REVENUE BREAKDOWN – Obama’s Spending Spree
by Stephen Wellman
August 7, 2009
This is for the week of August 3, 2009. As an American, do you know where your DEBT is? If not, then click HERE …
Well, the big news this week was the improving jobs market. Less people are losing their jobs according to the July results the BLS published on Friday. My response would be to look at US WITHHOLDING TAX REVENUES and they look really bad for July no matter what the BLS says.
The last work day in July and this is what we see for US Withholding tax Revenues, a complete rout! Over a 17% quarterly growth decline.

But somehow Unemployment benefits keep going up, up another $473MIL USD for the day, August 6th, bringing the total for FY 2009 to $94.7BIL USD so far. I looked back to this same time last year for FY 2008 and total spent for the year was only $33.5BIL USD, so Obama is spending 2.8 times more than Bush did, so that means the unemployment rate must be 2.8 times more than in 2008 at this time. Back in August 2008 the official unemployment rate was 5.7%, so times that by 2.8 and based on spending alone the unemployment rate right now should be closer to 16%. The official rate of 9.4% does not look accurate when measured against outlays. I doubt benefits have gone up much, if at all, within a one year time span, so the cost of living adjustment(COLA) or inflationary adjustment would be negligible.

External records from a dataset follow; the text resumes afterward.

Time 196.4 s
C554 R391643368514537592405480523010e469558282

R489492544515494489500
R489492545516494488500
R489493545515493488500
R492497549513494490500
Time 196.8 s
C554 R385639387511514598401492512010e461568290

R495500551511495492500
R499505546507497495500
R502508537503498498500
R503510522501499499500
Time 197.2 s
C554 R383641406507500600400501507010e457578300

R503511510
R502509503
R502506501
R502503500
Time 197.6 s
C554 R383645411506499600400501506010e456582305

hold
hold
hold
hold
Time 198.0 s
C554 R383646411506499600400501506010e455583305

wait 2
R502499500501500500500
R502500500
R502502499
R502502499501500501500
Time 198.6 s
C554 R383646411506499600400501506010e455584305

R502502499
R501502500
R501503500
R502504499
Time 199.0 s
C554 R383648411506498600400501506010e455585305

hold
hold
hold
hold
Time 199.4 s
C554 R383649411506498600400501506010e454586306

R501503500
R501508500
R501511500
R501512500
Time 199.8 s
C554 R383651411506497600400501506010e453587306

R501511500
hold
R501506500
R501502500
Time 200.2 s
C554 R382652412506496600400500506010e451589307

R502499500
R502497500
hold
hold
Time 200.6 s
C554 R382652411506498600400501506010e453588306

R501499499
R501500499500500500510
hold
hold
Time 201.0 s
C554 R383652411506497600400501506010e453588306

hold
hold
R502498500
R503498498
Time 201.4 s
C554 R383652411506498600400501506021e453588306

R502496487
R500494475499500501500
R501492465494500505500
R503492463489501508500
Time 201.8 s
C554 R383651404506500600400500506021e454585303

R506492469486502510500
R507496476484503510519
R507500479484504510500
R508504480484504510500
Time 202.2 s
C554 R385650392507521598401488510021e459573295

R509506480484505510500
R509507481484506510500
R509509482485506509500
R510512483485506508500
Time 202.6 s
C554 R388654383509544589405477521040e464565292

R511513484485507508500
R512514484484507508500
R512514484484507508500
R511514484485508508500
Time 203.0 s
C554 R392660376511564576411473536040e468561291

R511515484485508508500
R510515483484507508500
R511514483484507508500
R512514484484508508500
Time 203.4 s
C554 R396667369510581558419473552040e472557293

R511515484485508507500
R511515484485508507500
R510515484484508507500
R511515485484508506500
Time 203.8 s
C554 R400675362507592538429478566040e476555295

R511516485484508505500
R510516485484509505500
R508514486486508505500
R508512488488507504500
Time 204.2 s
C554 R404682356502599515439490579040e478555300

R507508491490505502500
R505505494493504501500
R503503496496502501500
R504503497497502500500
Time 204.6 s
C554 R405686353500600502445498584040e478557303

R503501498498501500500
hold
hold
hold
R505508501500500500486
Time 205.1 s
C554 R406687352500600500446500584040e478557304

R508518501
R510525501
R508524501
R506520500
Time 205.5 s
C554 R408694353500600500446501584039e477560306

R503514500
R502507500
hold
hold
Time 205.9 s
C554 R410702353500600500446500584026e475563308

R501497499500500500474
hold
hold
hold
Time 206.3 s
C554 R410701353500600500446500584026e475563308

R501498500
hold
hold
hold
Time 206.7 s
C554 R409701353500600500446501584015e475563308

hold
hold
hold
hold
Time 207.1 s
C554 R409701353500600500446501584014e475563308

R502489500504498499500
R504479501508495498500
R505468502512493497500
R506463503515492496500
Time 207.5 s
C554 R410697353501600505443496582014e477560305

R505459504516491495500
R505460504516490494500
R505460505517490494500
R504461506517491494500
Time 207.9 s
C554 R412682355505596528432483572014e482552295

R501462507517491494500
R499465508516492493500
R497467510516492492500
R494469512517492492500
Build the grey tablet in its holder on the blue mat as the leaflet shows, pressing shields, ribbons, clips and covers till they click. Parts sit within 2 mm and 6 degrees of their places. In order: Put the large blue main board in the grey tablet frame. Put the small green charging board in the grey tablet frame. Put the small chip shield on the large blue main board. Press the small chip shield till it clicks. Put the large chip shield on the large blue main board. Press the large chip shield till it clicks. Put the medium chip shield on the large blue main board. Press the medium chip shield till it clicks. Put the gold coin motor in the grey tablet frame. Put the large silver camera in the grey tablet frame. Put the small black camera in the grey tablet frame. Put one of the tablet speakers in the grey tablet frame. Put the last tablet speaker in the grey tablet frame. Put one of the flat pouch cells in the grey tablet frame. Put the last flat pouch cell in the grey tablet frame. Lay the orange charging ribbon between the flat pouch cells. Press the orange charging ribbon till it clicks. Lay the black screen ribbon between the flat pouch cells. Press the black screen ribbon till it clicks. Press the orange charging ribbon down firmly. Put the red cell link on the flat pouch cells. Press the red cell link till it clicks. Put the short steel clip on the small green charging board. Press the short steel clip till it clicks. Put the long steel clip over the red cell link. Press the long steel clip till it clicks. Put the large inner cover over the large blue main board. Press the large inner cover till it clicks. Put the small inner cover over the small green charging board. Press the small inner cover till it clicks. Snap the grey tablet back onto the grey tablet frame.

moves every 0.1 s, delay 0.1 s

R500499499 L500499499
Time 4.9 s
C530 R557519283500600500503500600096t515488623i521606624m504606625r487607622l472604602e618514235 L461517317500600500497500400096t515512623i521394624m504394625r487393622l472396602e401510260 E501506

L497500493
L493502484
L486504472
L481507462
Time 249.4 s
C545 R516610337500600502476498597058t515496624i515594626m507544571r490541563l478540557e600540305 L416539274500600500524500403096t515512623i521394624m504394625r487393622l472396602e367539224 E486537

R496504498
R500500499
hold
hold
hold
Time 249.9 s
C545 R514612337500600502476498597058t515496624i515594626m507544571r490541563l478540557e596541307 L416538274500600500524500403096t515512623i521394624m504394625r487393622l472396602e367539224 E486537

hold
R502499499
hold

While we’re on “labor market” line items I also checked the data for Federal Salaries and Federal Employee Insurance Payments compared to 2008. Both are up as last year Bush spent $135.8BIL USD at this time on Federal Salaries and he spent $48.4BIL USD on Federal Employee Insurance Payments. The Wednesday numbers for those line items found Federal Salaries up about 9% at $148BIL USD and Federal Employee Insurance Payments up about 5.4% at $51BIL USD. No “deflation” there in terms of the number of Federal employees getting paid! So where are all the Obama government spending cuts?
As we found out last week Washington DC’s version of “Pay As You Go” is “GO” and then pay ten years later. I would rename that strategy “Don’t Pay As You Go Broke”! Is there any common sense left in Washington DC any more? How about “integrity”? Any “shame”? What does reside in Washington DC these days is the complete opposite of what this country needs in order to have a “real” recovery and that is fiscal and moral responsibility.
US TREASURY DAILY STATEMENT
July 31, 2009 – In one word … WOW! Massive debt would be an understatement for Friday, July 31, 2009. The biggest numbers were for the US PUBLIC DEBT, which rocketed skywards by $88BIL USD in one day! Let me repeat $88 BILLION! Not $8.8 but $88!! That is HUGE …
Next we get another HUGE number for Medicare, some $17.2BIL USD spent for Friday alone. If we add in Medicaid and Social Security and SSI the one day total is $20BIL USD.
Now look at the US military spending on Friday. If we add Defense Vendors and Military Active Duty Pay along with Veterans Benefits we get a one day outlay of $8.4BIL USD.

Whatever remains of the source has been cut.